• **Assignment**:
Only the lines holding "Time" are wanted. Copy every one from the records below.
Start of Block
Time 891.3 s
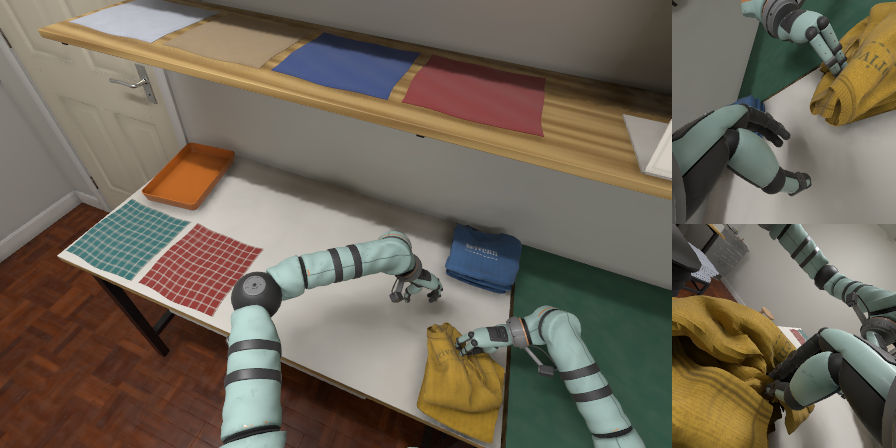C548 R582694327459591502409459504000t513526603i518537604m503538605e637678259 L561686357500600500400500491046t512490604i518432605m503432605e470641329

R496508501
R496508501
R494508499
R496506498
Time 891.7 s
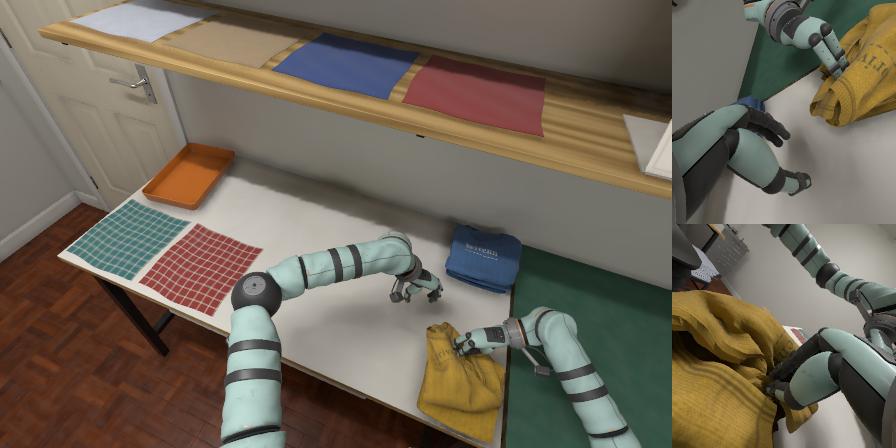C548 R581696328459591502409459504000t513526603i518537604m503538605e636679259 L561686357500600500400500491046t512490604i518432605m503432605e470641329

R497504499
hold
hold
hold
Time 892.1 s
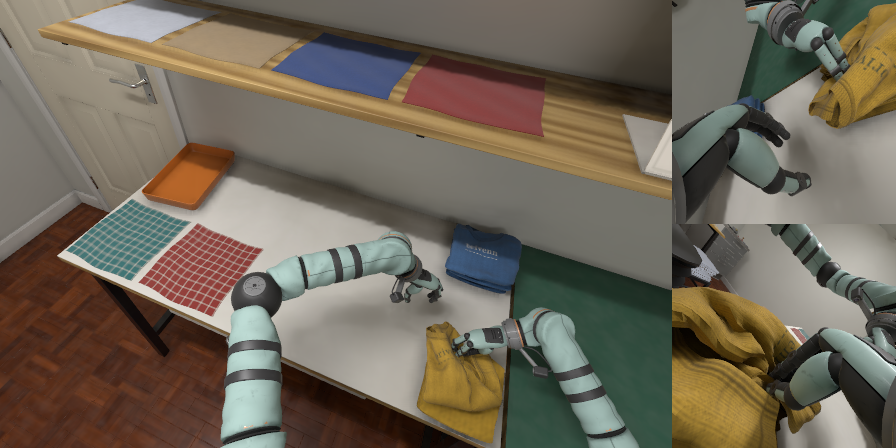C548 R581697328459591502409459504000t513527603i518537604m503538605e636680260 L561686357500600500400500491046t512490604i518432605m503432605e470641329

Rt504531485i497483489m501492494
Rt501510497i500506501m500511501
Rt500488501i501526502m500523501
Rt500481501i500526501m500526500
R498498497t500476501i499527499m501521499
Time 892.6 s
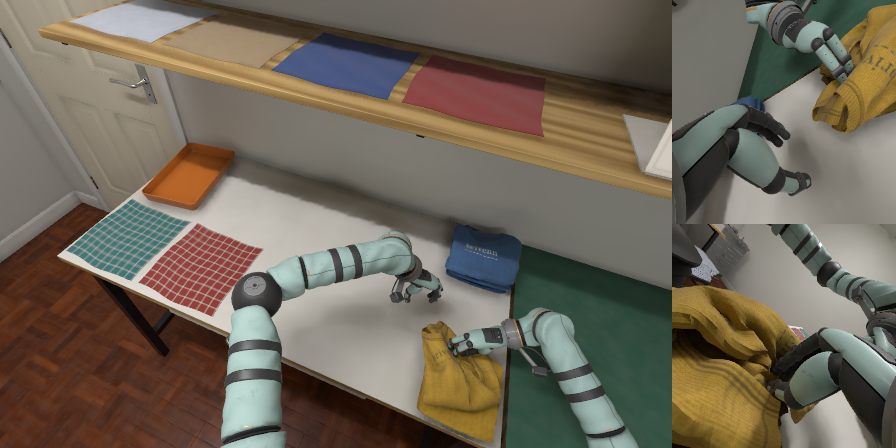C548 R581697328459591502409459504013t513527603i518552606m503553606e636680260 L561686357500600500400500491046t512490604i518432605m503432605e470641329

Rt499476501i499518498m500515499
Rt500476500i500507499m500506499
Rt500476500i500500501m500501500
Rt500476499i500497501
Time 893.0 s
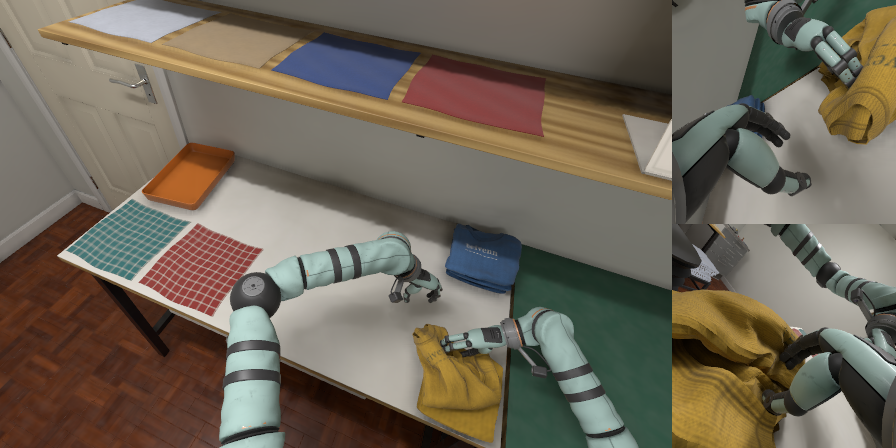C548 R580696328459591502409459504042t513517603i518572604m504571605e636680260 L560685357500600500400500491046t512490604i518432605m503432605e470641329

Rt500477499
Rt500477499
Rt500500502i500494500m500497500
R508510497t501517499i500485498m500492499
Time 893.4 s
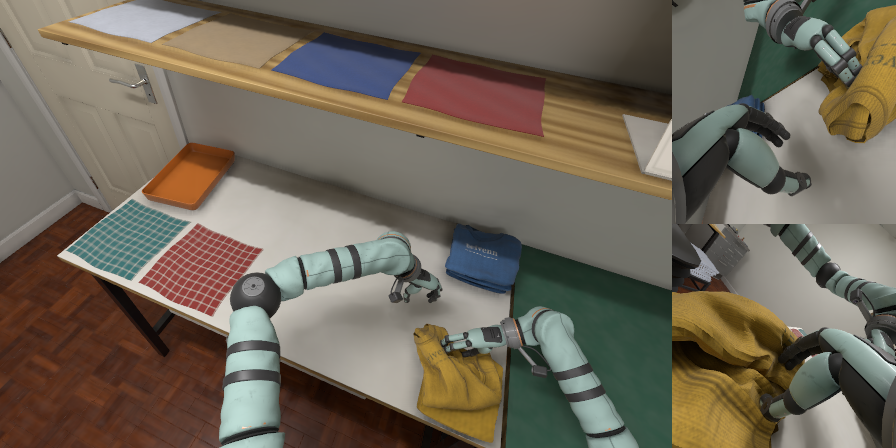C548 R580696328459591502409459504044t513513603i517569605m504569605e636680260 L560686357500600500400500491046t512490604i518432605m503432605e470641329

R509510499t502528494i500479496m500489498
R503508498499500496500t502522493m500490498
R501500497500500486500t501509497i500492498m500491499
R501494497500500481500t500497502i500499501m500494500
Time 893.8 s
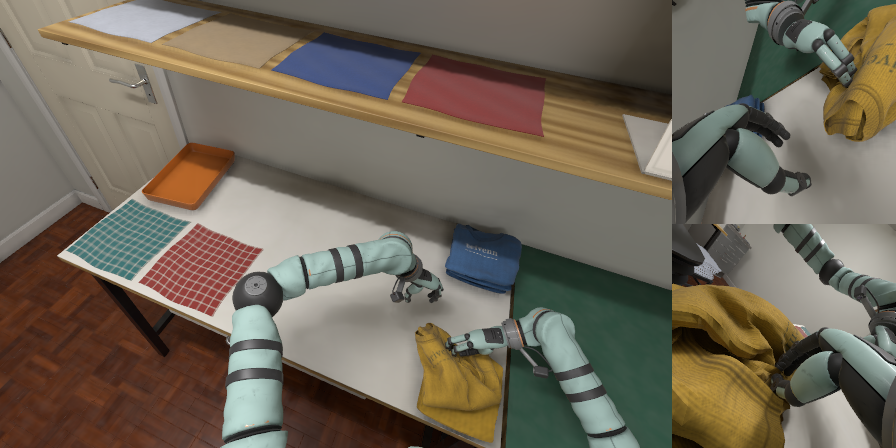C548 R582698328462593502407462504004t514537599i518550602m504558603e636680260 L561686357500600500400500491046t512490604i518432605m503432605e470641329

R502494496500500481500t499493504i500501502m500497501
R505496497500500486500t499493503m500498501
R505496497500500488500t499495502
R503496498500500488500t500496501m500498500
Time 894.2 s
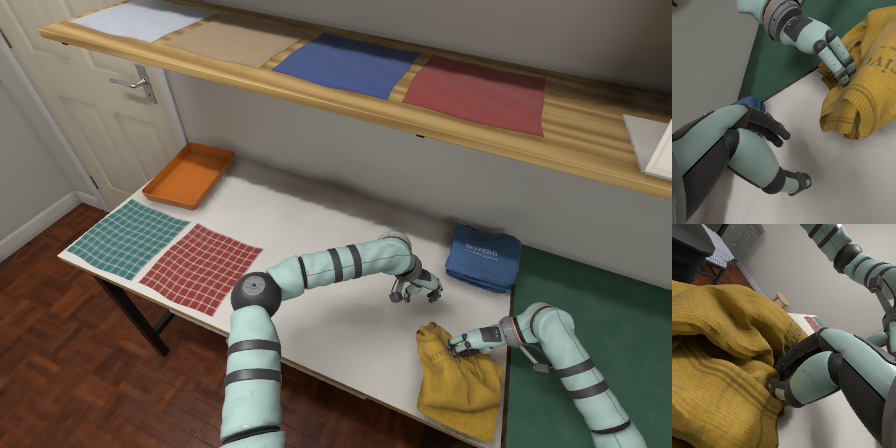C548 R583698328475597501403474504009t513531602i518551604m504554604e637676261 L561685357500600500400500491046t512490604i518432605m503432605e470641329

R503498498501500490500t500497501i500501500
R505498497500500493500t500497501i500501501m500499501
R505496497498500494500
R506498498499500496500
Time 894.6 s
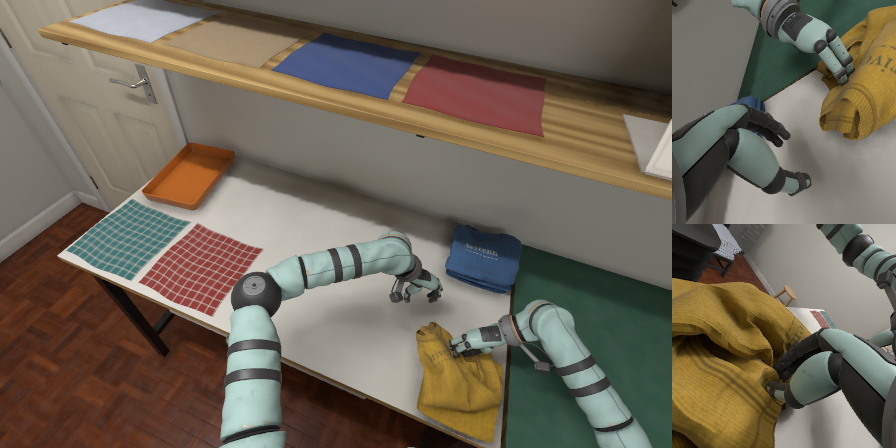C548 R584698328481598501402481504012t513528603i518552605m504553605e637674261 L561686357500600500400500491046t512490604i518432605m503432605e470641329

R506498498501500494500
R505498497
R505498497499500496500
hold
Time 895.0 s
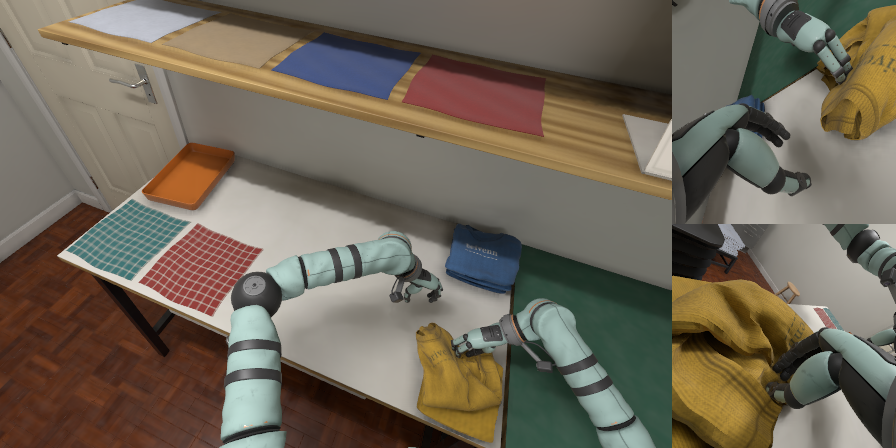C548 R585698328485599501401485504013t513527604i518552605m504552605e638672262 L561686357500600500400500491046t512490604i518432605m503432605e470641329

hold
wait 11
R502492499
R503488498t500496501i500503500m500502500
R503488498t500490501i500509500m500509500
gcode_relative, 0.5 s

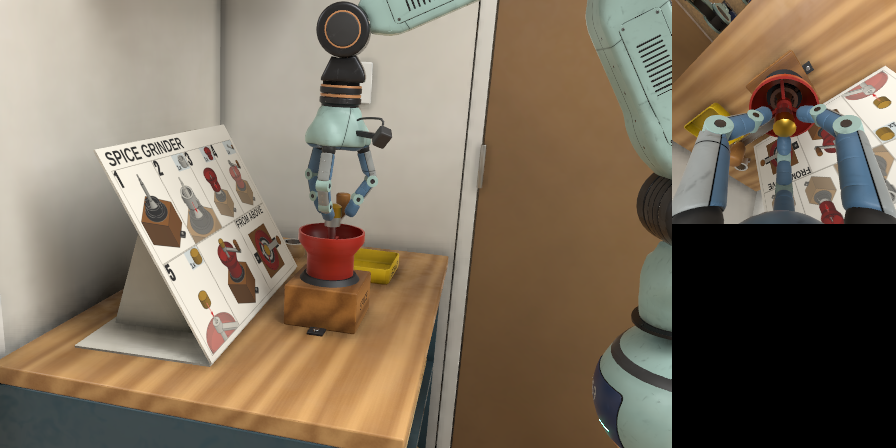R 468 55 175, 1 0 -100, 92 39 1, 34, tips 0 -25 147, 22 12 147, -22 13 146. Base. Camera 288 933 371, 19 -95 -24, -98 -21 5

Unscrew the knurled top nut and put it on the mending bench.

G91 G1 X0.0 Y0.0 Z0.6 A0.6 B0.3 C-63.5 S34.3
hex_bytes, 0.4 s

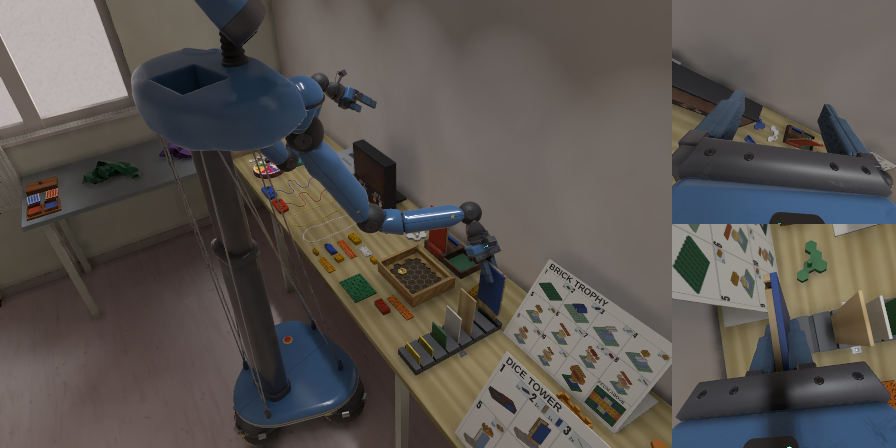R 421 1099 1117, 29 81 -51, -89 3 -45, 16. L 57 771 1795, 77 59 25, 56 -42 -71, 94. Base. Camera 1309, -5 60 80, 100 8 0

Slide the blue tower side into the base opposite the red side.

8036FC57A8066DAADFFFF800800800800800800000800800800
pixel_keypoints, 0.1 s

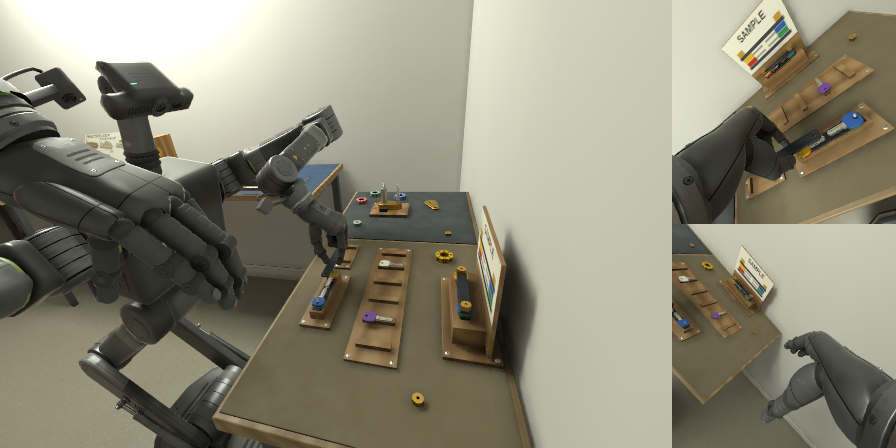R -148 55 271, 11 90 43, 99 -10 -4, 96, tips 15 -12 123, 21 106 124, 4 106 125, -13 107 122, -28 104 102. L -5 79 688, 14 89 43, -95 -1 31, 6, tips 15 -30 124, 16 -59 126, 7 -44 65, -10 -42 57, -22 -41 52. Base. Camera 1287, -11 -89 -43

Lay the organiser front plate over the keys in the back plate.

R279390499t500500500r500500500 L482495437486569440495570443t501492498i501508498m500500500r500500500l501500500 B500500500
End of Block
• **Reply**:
Time 891.3 s
Time 891.7 s
Time 892.1 s
Time 892.6 s
Time 893.0 s
Time 893.4 s
Time 893.8 s
Time 894.2 s
Time 894.6 s
Time 895.0 s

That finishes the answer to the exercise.